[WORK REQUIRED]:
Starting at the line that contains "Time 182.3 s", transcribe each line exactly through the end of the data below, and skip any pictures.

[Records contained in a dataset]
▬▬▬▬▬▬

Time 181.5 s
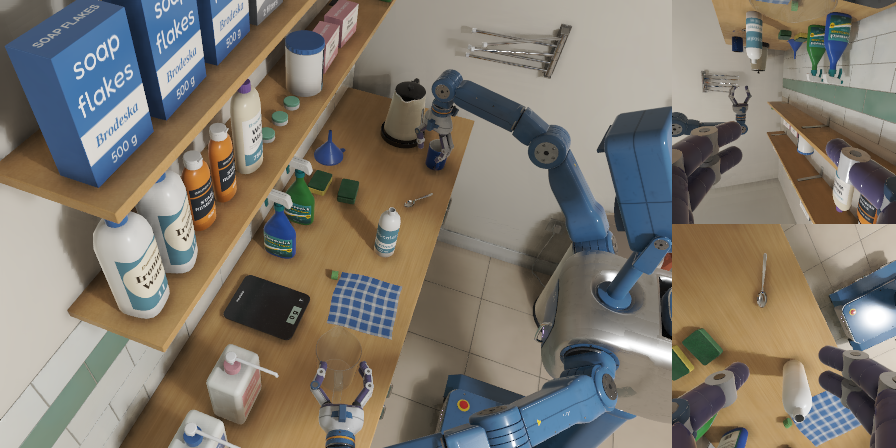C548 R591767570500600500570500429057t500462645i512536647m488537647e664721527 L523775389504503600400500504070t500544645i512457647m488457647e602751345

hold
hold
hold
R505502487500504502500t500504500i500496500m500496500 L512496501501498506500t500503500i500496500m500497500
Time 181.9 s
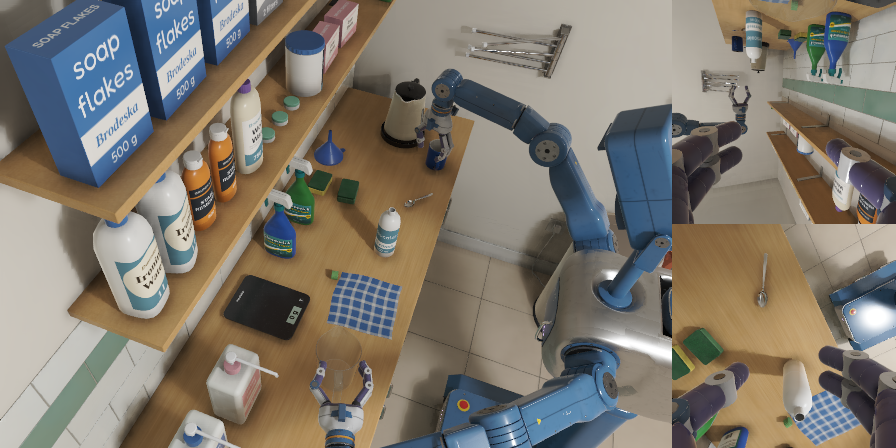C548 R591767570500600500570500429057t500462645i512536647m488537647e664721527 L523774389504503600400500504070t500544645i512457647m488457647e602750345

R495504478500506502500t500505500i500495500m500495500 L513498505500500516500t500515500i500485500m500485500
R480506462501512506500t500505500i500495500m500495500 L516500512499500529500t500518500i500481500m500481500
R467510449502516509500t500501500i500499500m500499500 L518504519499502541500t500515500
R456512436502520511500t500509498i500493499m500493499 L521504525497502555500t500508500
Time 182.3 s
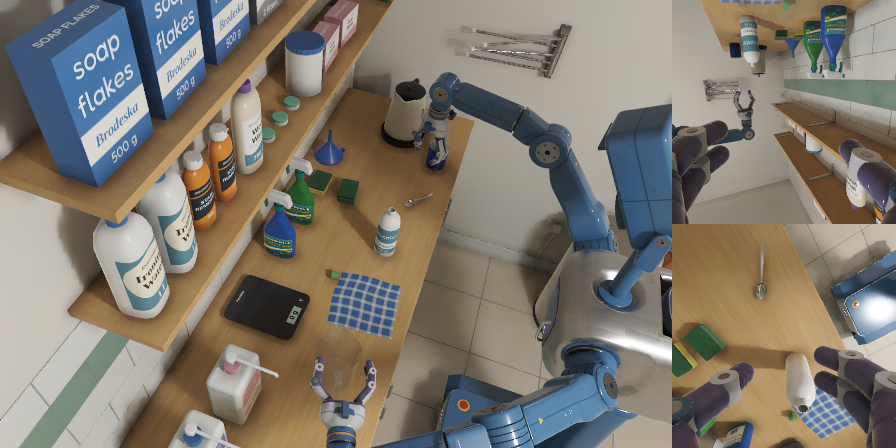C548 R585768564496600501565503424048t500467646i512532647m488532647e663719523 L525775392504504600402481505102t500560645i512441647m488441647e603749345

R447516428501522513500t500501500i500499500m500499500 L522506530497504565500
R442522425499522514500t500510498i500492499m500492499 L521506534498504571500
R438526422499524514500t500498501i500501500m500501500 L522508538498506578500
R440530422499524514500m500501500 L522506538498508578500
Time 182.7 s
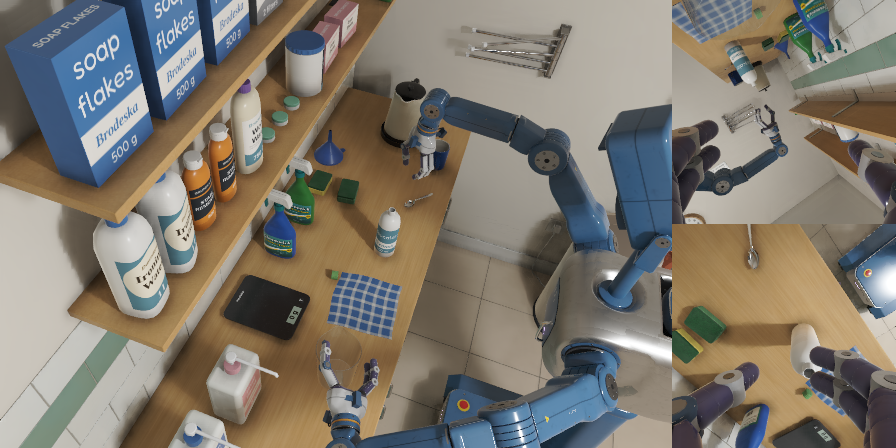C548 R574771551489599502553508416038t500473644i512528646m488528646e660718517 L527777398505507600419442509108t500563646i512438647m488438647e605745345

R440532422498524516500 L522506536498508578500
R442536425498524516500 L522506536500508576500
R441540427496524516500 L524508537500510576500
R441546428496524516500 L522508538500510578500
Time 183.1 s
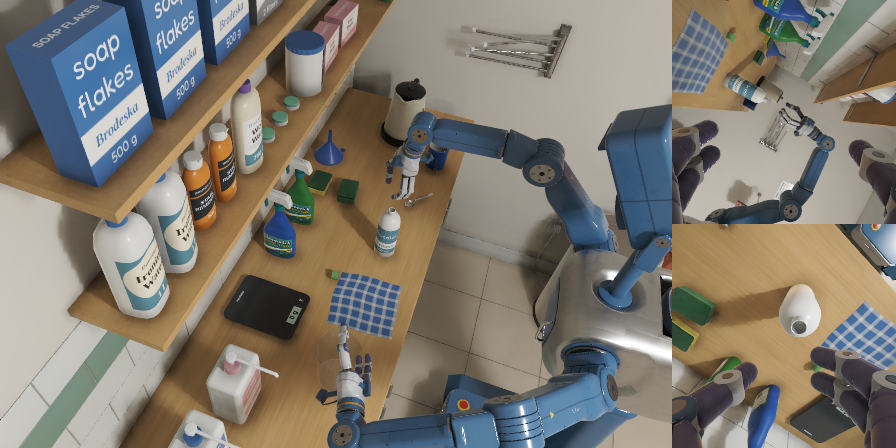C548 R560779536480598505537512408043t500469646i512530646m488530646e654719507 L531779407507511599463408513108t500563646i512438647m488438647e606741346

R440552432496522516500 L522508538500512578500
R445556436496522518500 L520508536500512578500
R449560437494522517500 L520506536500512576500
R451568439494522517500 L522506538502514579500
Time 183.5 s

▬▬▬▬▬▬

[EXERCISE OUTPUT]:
Time 182.3 s
C548 R585768564496600501565503424048t500467646i512532647m488532647e663719523 L525775392504504600402481505102t500560645i512441647m488441647e603749345

R447516428501522513500t500501500i500499500m500499500 L522506530497504565500
R442522425499522514500t500510498i500492499m500492499 L521506534498504571500
R438526422499524514500t500498501i500501500m500501500 L522508538498506578500
R440530422499524514500m500501500 L522506538498508578500
Time 182.7 s
C548 R574771551489599502553508416038t500473644i512528646m488528646e660718517 L527777398505507600419442509108t500563646i512438647m488438647e605745345

R440532422498524516500 L522506536498508578500
R442536425498524516500 L522506536500508576500
R441540427496524516500 L524508537500510576500
R441546428496524516500 L522508538500510578500
Time 183.1 s
C548 R560779536480598505537512408043t500469646i512530646m488530646e654719507 L531779407507511599463408513108t500563646i512438647m488438647e606741346

R440552432496522516500 L522508538500512578500
R445556436496522518500 L520508536500512578500
R449560437494522517500 L520506536500512576500
R451568439494522517500 L522506538502514579500
Time 183.5 s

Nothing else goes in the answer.